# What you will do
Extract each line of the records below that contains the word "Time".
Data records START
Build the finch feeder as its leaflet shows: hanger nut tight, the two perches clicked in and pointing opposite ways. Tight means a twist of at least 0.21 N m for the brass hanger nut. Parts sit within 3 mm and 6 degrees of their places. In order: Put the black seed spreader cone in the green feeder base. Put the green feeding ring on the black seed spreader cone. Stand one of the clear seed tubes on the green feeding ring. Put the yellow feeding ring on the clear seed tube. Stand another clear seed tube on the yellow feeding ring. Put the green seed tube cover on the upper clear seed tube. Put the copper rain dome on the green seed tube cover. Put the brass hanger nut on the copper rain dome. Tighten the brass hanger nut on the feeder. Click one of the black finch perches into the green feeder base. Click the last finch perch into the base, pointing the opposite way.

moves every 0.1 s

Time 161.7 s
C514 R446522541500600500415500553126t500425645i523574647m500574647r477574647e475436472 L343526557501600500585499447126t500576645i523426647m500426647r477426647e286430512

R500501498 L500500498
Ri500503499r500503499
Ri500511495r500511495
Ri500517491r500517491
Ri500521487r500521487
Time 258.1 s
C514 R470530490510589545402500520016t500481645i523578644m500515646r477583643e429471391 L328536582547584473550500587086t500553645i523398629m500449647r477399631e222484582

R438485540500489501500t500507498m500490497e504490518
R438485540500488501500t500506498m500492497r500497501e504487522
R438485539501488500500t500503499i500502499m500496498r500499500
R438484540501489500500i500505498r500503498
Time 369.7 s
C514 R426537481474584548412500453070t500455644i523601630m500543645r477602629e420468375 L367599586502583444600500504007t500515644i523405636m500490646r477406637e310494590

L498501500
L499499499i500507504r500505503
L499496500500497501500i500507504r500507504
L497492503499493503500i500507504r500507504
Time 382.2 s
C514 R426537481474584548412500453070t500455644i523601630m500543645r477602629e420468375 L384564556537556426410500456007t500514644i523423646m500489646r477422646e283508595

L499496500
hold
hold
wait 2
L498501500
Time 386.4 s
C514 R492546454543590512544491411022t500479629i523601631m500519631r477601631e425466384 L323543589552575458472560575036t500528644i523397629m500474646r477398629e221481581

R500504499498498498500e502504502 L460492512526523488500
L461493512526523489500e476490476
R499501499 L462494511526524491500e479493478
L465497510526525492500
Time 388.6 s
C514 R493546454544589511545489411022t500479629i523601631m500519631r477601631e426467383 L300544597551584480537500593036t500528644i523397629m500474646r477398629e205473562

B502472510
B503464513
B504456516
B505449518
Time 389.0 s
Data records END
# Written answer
Time 161.7 s
Time 258.1 s
Time 369.7 s
Time 382.2 s
Time 386.4 s
Time 388.6 s
Time 389.0 s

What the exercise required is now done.